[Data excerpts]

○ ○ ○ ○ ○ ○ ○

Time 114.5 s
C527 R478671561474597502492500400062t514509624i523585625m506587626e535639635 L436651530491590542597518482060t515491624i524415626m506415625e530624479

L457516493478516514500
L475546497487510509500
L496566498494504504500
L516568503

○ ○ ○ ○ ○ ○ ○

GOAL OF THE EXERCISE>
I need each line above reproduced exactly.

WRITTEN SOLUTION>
Time 114.5 s
C527 R478671561474597502492500400062t514509624i523585625m506587626e535639635 L436651530491590542597518482060t515491624i524415626m506415625e530624479

L457516493478516514500
L475546497487510509500
L496566498494504504500
L516568503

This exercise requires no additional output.